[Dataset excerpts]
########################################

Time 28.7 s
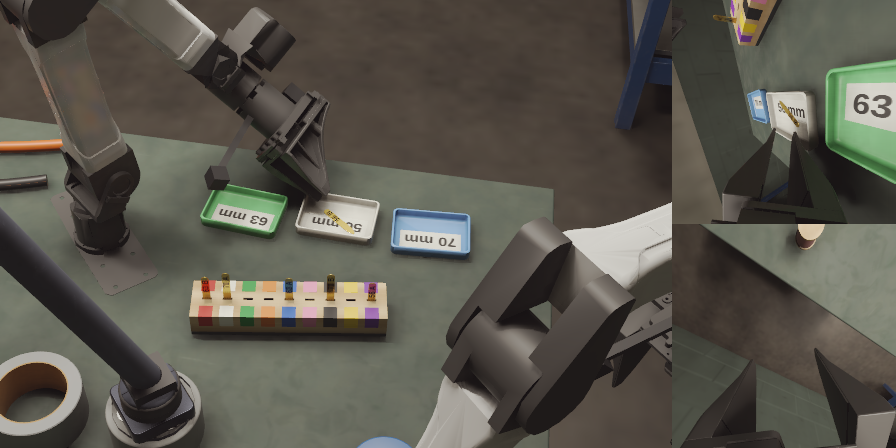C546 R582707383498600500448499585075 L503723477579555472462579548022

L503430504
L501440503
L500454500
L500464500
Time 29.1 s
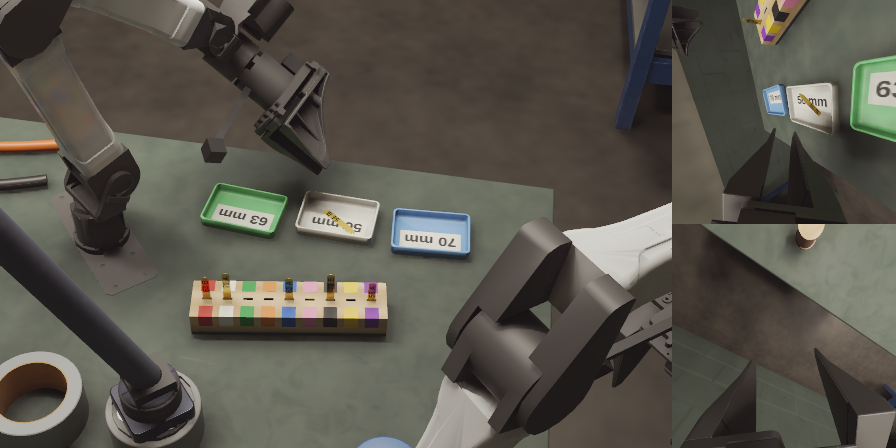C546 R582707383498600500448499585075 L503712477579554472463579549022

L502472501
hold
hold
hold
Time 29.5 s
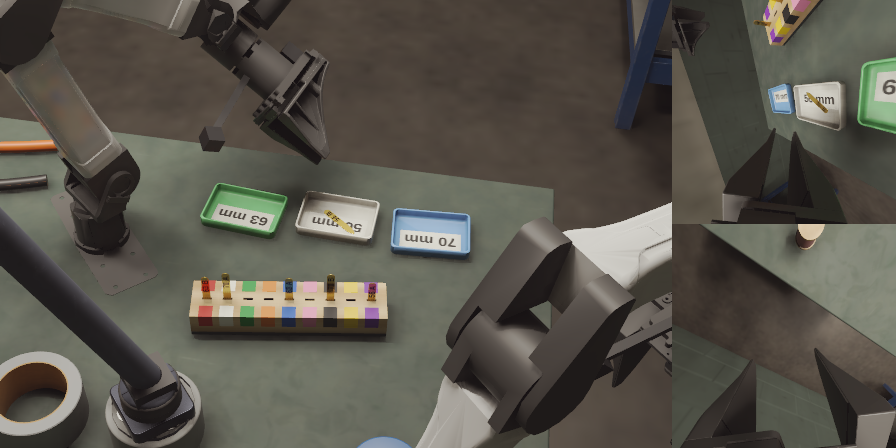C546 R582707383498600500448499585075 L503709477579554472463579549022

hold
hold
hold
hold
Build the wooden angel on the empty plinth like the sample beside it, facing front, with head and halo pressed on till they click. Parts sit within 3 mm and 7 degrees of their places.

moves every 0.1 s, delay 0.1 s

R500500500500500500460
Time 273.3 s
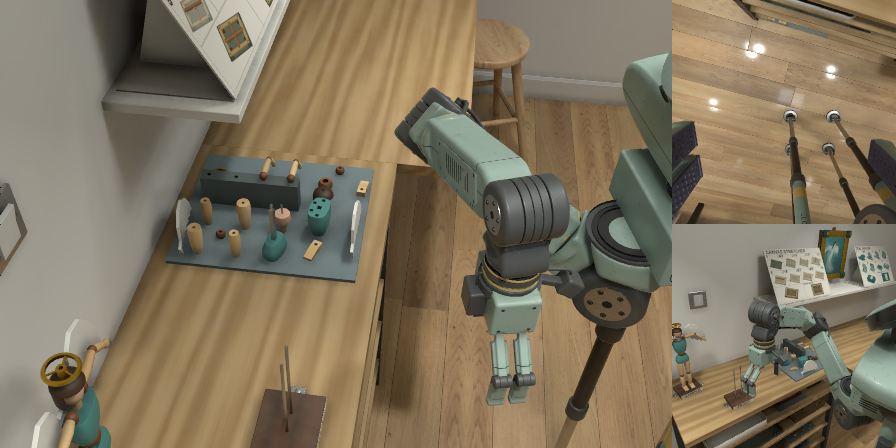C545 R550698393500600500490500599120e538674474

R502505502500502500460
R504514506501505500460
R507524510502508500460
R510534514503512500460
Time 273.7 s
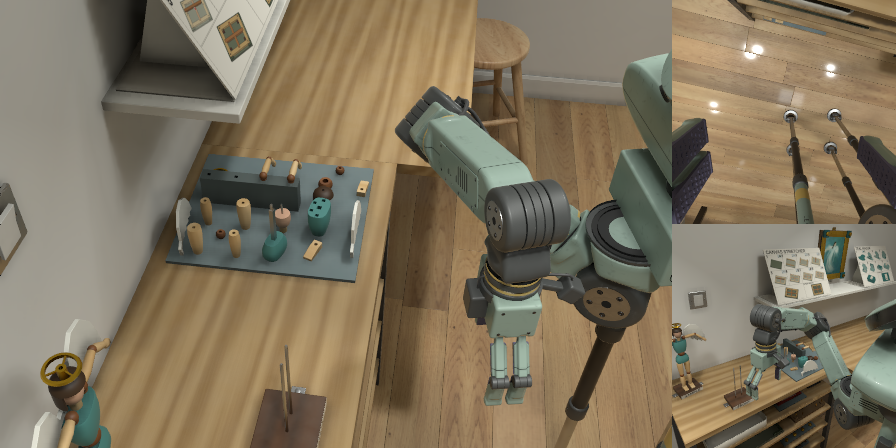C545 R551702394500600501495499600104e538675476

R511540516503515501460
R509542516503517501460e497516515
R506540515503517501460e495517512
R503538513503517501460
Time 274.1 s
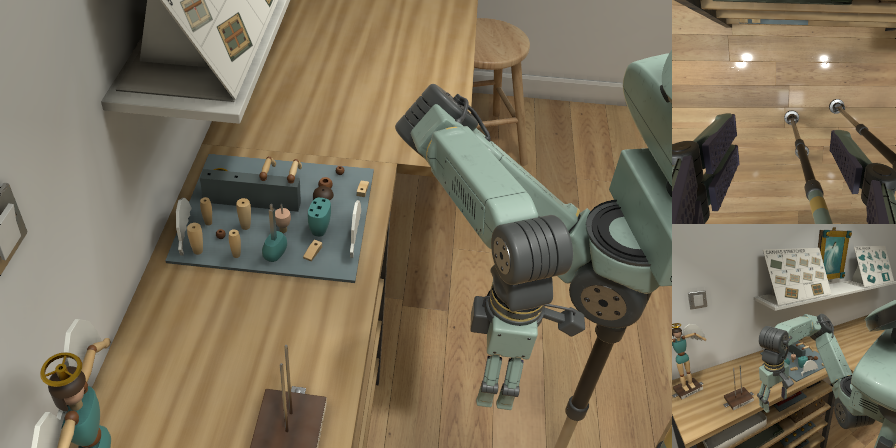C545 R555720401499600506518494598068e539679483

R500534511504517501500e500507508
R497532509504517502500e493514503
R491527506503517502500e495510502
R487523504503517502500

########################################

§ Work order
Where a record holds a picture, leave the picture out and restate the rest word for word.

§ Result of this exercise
Time 28.7 s
C546 R582707383498600500448499585075 L503723477579555472462579548022

L503430504
L501440503
L500454500
L500464500
Time 29.1 s
C546 R582707383498600500448499585075 L503712477579554472463579549022

L502472501
hold
hold
hold
Time 29.5 s
C546 R582707383498600500448499585075 L503709477579554472463579549022

hold
hold
hold
hold
Build the wooden angel on the empty plinth like the sample beside it, facing front, with head and halo pressed on till they click. Parts sit within 3 mm and 7 degrees of their places.

moves every 0.1 s, delay 0.1 s

R500500500500500500460
Time 273.3 s
C545 R550698393500600500490500599120e538674474

R502505502500502500460
R504514506501505500460
R507524510502508500460
R510534514503512500460
Time 273.7 s
C545 R551702394500600501495499600104e538675476

R511540516503515501460
R509542516503517501460e497516515
R506540515503517501460e495517512
R503538513503517501460
Time 274.1 s
C545 R555720401499600506518494598068e539679483

R500534511504517501500e500507508
R497532509504517502500e493514503
R491527506503517502500e495510502
R487523504503517502500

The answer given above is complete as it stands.